Latinos are both the fastest growing and the largest community of the 2020 electorate. Could they define who the next president will be?
From butchering the Spanish language at the Democratic debates to giving interviews on Telemundo, the 2020 presidential candidates are surely paying attention to Latinos now. And with good reason. A study of demographic trends carried out by Anthony Cilluffo and Richard Fry has revealed that Latinos will be the largest minority of potential voters in the United States. With a record turnout on the 2018 midterm elections, an increase of 174% for Latino voters, no less, there has been a 295.1% growth in new registered Hispanic voters, and we can expect that number to keep growing for 2020. This means Latinos could define 2020, and some of the candidates have caught on.
To get an idea of what we're talking about, here are the raw numbers: 32 million Hispanics will be eligible to vote in 2020. Compare that to 30 million African-Americans and 11 million Asian-Americans.
Could these elections change the trend? After all, white people remain the majority in the United States, but in a 20-year span, the white voters’ share of the total votes has dropped about 10 percent, from 76.4 to 66.7. Besides, people of color now make up their largest percentage ever, totaling a third of the vote, especially thanks to the increase in Hispanics.Also, the Pew Research Center claims one-in-ten eligible voters will be members of Generation Z. In 2020, Gen Z eligible voters are expected to be 55% white and 45% non-white, including 21% Hispanic, 14% Black, and 4% Asian or Pacific Islander: one of the most diverse groups of the entire electorate.
Democrats tend to take the Latino vote for granted, having won 70% of it in the last presidential election. However, the Pew Research Center warns that younger voters, especially younger Latino voters, are kind of a dark territory: “It remains unclear how these patterns might factor into the 2020 election and, as always, a great deal will depend on who turns out to vote.”
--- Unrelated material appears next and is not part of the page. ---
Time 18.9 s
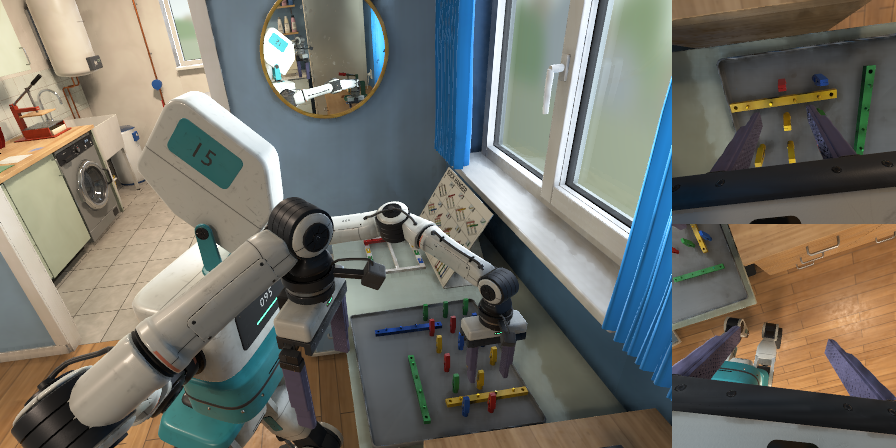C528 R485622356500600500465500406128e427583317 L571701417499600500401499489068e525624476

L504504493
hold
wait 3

This last remark refers to the fact that even though there are more Latinos eligible to vote, one should factor in that Latino voter turnout has been historically low, a reason for non-profits like Voto Latino and Jolt to carry out campaigns like quinceañera parties featuring a table dedicated solely to voter registration. In the 2016 U.S. election, Pew finds, only about half of eligible Latinos cast a ballot, compared to 65.3 percent of white people and 59.6 percent of black people.
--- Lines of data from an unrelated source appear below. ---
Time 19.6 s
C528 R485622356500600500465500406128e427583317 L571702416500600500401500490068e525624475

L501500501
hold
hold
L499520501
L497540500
So, even though Latinos are growing at a significant rate, it’s unlikely that they’ll be a block big enough to decide next election. This has to do with turnout, obviously, but also where these Latinos are registered. And 90 percent of those registrations are concentrated in Arizona, California, Colorado, Florida, Georgia, North Carolina, New Mexico, Nevada, Pennsylvania, Texas, and Wisconsin. But in four big swing states, Georgia, Iowa, North Carolina and Ohio, Latinos make up 5 percent or less of eligible voters. And about 52 percent of all Latinos eligible to vote live in California, Texas, and New York, where there’s no further place to go in terms of campaigning.
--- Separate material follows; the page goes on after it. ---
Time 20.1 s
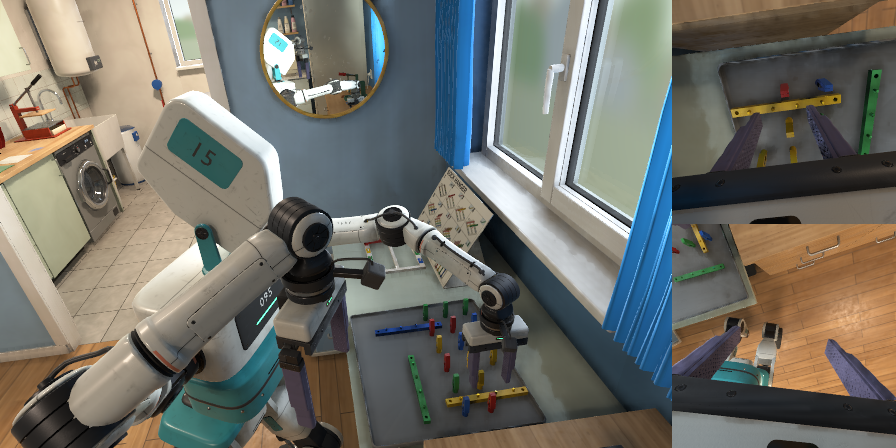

Either way, Republicans could lose Latino voters. Even though 29% of them voted for Trump, two years into his administration US Latinos, their families and friends have either already lived through or witnessed the mistreatment and crackdown on undocumented immigrants, and the legal limbo in which Dreamers find themselves.Even if none of this helps vote Trump out of office, his policies might just have endangered the Republican party and its future with Latinos, the fastest growing community in the United States. And while the presidential elections are a tricky game, congressional elections are not. That's where Latinos could definitely make a difference. They simply have to show up and cast a ballot.